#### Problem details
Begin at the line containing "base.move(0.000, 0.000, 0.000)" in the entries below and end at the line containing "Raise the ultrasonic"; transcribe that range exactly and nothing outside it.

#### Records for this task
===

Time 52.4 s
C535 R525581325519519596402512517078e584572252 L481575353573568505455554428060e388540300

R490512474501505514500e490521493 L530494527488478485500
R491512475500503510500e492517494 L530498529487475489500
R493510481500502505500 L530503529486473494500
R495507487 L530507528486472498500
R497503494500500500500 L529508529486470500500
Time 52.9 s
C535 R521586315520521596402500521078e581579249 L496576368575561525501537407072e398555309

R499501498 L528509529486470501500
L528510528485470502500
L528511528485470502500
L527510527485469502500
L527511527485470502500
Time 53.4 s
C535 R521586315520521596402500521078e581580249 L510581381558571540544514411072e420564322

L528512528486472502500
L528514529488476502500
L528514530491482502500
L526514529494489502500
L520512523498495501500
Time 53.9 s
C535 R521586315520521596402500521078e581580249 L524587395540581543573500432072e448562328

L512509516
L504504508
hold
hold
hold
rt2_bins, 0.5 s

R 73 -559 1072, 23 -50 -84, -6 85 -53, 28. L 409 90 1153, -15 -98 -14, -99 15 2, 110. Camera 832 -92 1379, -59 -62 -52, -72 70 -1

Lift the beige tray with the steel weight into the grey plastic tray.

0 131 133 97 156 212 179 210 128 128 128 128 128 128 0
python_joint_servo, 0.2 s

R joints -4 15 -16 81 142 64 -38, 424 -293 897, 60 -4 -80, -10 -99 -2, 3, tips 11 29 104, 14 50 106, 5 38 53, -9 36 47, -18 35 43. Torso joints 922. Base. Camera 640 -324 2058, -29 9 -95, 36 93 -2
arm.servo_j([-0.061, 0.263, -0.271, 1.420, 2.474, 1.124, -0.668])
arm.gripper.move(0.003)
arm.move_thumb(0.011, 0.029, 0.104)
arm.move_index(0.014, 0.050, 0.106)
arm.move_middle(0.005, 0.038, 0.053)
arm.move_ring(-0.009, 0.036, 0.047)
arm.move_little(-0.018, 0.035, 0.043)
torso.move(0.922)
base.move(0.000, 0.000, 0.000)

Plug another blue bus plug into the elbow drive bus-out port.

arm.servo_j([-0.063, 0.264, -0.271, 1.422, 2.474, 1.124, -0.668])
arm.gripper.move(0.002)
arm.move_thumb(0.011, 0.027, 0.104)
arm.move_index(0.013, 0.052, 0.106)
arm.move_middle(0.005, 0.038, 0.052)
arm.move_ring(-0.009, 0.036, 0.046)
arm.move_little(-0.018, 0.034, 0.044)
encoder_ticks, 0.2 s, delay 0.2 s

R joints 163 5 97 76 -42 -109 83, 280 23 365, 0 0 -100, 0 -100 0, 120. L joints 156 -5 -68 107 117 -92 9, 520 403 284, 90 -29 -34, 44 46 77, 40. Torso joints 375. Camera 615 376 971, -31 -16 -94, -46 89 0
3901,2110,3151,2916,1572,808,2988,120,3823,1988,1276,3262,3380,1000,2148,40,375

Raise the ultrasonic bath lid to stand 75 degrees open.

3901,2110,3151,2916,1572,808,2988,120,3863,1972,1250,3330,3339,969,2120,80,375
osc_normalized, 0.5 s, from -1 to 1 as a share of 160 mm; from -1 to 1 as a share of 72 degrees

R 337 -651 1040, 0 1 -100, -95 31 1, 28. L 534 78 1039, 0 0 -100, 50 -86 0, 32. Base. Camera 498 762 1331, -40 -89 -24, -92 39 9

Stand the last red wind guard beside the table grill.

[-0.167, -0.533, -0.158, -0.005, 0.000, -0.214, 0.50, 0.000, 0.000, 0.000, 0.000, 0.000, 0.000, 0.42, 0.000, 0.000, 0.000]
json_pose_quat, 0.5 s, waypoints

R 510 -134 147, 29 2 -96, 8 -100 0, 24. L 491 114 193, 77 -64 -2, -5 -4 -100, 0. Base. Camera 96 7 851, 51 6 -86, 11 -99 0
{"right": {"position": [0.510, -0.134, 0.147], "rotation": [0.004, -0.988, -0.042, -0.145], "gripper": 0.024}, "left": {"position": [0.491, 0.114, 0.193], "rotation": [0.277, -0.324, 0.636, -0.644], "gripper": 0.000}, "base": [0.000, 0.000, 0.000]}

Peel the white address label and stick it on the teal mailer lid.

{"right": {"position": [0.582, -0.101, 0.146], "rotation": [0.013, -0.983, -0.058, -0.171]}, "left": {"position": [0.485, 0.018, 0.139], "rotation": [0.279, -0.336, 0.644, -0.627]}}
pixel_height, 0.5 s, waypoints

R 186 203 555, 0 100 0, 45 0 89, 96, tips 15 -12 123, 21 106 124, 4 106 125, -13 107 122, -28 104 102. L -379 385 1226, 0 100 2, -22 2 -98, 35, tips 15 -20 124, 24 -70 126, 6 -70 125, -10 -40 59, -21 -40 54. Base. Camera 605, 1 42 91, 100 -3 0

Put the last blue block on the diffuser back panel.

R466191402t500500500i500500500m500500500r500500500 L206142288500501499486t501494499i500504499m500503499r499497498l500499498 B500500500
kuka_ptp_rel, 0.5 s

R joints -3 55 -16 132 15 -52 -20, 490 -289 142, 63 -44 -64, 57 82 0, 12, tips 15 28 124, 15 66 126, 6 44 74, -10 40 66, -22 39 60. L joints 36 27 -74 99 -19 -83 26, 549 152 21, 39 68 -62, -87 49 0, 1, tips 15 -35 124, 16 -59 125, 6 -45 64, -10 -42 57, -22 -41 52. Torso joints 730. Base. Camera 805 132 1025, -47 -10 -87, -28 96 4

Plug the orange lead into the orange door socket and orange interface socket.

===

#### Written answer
base.move(0.000, 0.000, 0.000)

Plug another blue bus plug into the elbow drive bus-out port.

arm.servo_j([-0.063, 0.264, -0.271, 1.422, 2.474, 1.124, -0.668])
arm.gripper.move(0.002)
arm.move_thumb(0.011, 0.027, 0.104)
arm.move_index(0.013, 0.052, 0.106)
arm.move_middle(0.005, 0.038, 0.052)
arm.move_ring(-0.009, 0.036, 0.046)
arm.move_little(-0.018, 0.034, 0.044)
encoder_ticks, 0.2 s, delay 0.2 s

R joints 163 5 97 76 -42 -109 83, 280 23 365, 0 0 -100, 0 -100 0, 120. L joints 156 -5 -68 107 117 -92 9, 520 403 284, 90 -29 -34, 44 46 77, 40. Torso joints 375. Camera 615 376 971, -31 -16 -94, -46 89 0
3901,2110,3151,2916,1572,808,2988,120,3823,1988,1276,3262,3380,1000,2148,40,375

Raise the ultrasonic bath lid to stand 75 degrees open.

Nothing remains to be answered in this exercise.